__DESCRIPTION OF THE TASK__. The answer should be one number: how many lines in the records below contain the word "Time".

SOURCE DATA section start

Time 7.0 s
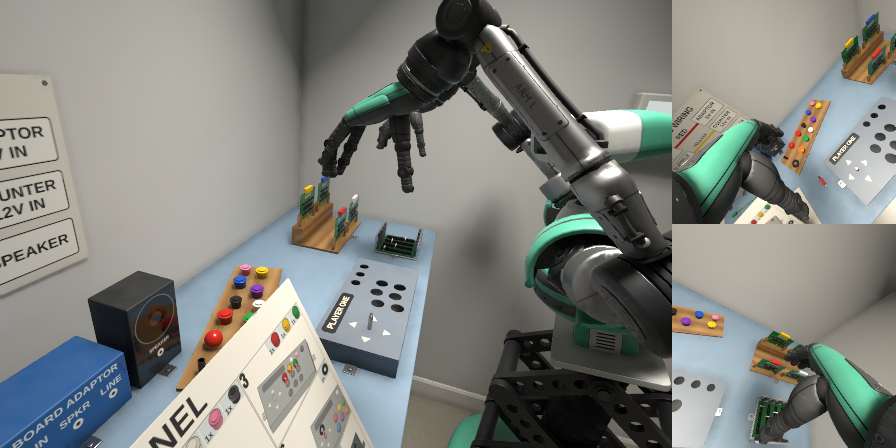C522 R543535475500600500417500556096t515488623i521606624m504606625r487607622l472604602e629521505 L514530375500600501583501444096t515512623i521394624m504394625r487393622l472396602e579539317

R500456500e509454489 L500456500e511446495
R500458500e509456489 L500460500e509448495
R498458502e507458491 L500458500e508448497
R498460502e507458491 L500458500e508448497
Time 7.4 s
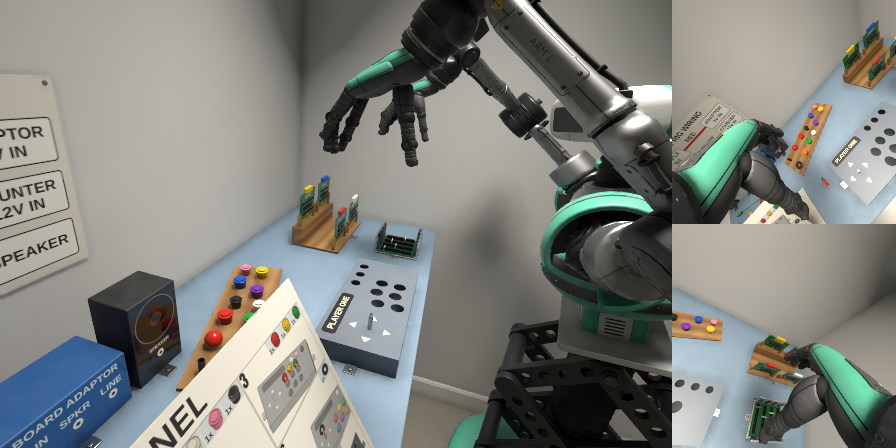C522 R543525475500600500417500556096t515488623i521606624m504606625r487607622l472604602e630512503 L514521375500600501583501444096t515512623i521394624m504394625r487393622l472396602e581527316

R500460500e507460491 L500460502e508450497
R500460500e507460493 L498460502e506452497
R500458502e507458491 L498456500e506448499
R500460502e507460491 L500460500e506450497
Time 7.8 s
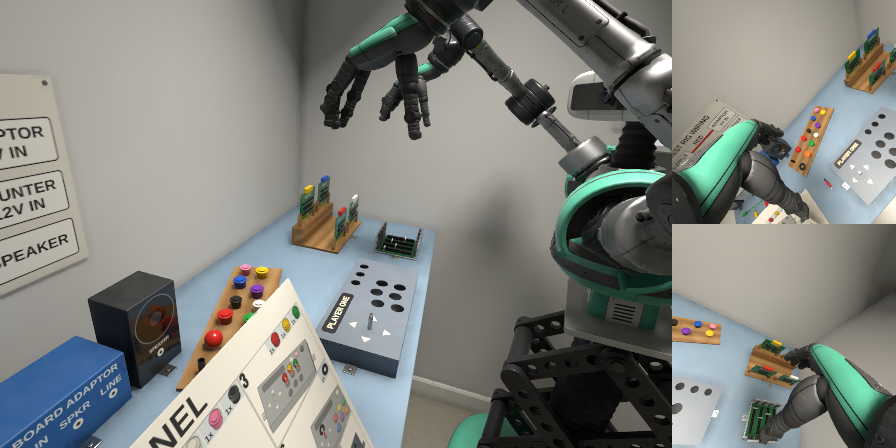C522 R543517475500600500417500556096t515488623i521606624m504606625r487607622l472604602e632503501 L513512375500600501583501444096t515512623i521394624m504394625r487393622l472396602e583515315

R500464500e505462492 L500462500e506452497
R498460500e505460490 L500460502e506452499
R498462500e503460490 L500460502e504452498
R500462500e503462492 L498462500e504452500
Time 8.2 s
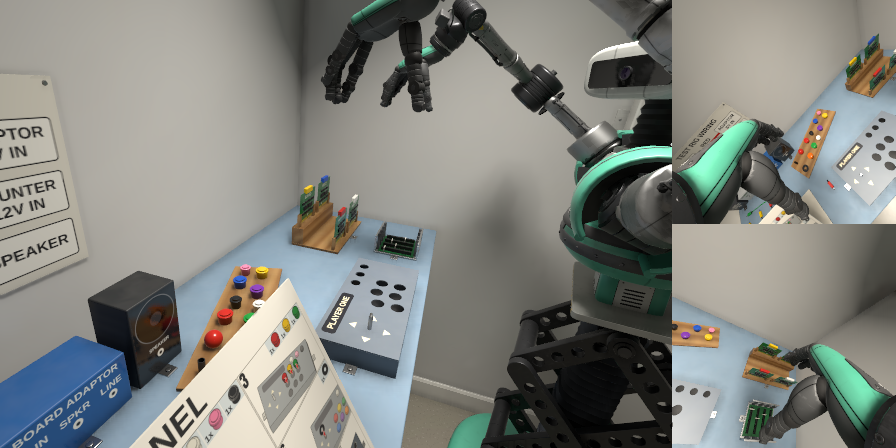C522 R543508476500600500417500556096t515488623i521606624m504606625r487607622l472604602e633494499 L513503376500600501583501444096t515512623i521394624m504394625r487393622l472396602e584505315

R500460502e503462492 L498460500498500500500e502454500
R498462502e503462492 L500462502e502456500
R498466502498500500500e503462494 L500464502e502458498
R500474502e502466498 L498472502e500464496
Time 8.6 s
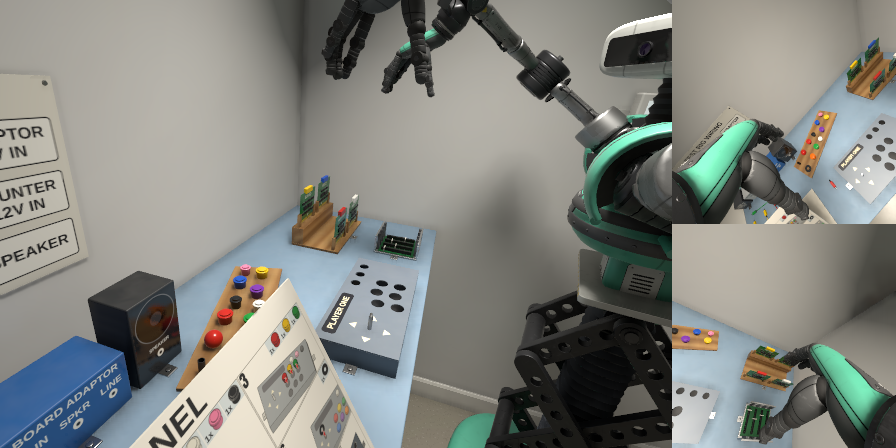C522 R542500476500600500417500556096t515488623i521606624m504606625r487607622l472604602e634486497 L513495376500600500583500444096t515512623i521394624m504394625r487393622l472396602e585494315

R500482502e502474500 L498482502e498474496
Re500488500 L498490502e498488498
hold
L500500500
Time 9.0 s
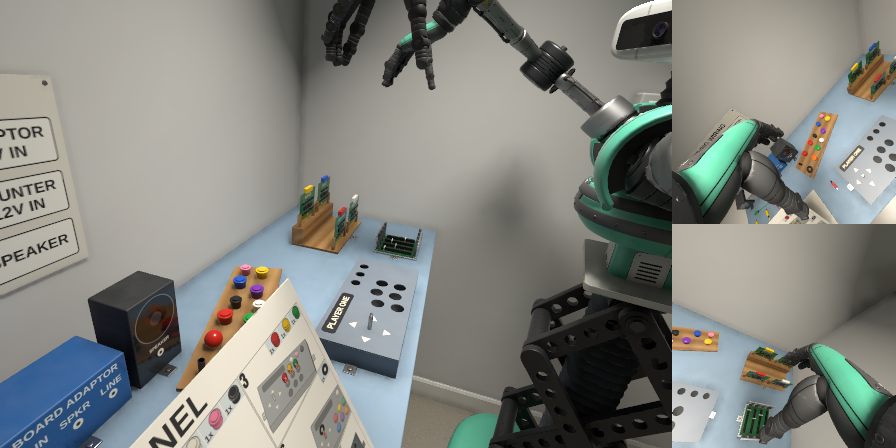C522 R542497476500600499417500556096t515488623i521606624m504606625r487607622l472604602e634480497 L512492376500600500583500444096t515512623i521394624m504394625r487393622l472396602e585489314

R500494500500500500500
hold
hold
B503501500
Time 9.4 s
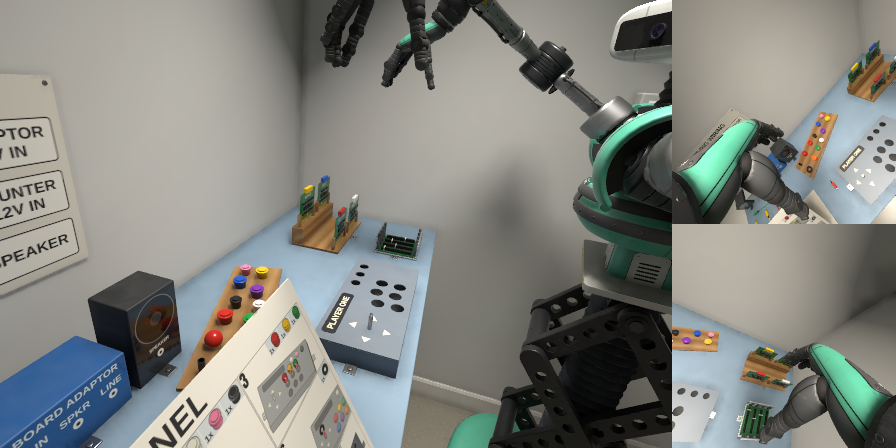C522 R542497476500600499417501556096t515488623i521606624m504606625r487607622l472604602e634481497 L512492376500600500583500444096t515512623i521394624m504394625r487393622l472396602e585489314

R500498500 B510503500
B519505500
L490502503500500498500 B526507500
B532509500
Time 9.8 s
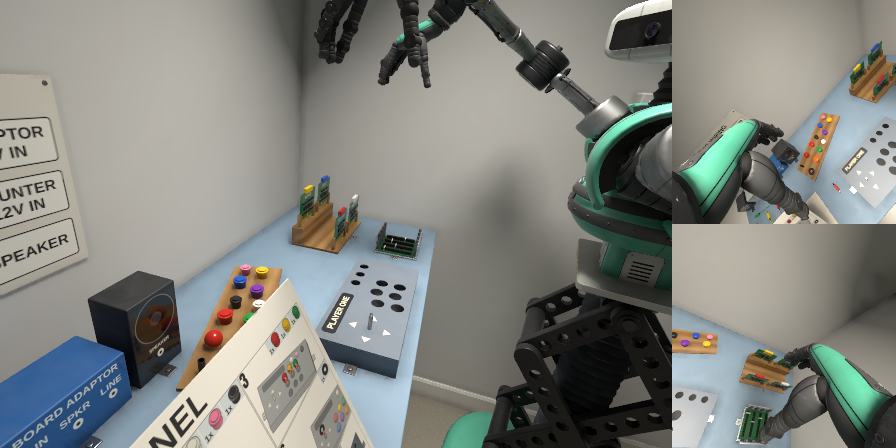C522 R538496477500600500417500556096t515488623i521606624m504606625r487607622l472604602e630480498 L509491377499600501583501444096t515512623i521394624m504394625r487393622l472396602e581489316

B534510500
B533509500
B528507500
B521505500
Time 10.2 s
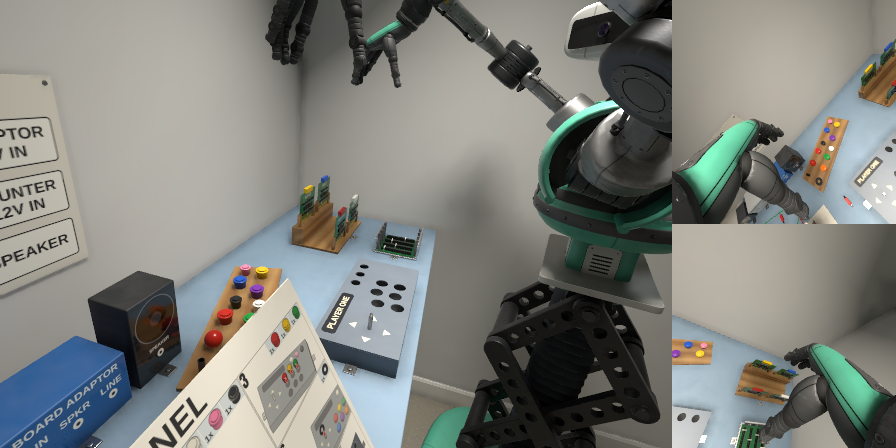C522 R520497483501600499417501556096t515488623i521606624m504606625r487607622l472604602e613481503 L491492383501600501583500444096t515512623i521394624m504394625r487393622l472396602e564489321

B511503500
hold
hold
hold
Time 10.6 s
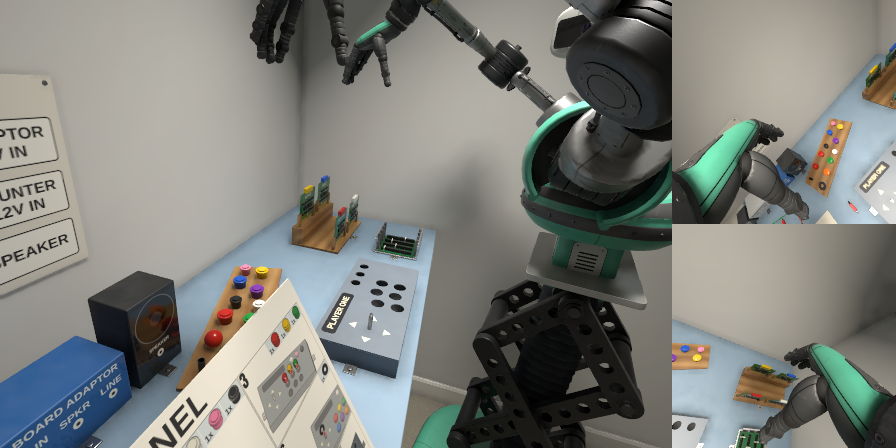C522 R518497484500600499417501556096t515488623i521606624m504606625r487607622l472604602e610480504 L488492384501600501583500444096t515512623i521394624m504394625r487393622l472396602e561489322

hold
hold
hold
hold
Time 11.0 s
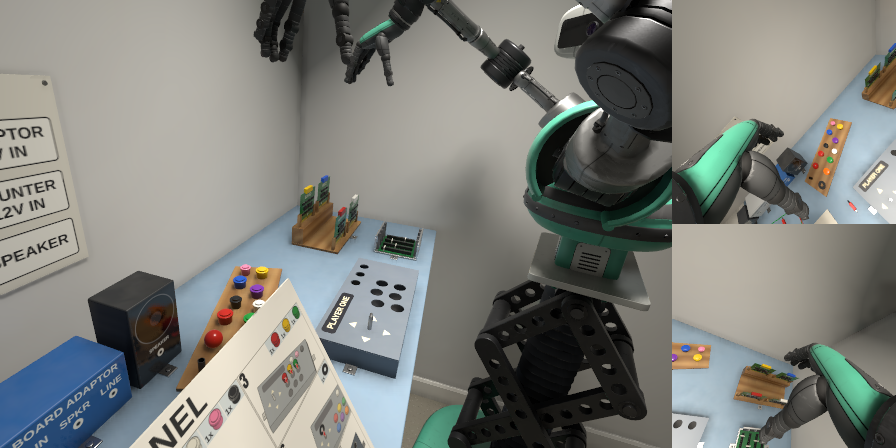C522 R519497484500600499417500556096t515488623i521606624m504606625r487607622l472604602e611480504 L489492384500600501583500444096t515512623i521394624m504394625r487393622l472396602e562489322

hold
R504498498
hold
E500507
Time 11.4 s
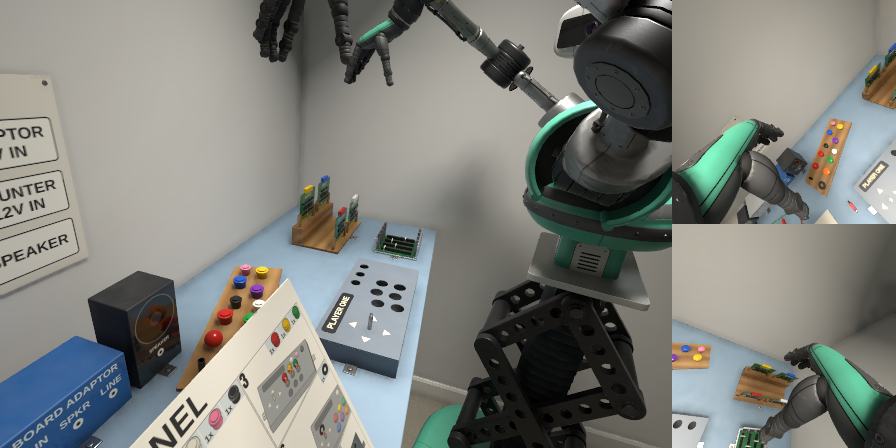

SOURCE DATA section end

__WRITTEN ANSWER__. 12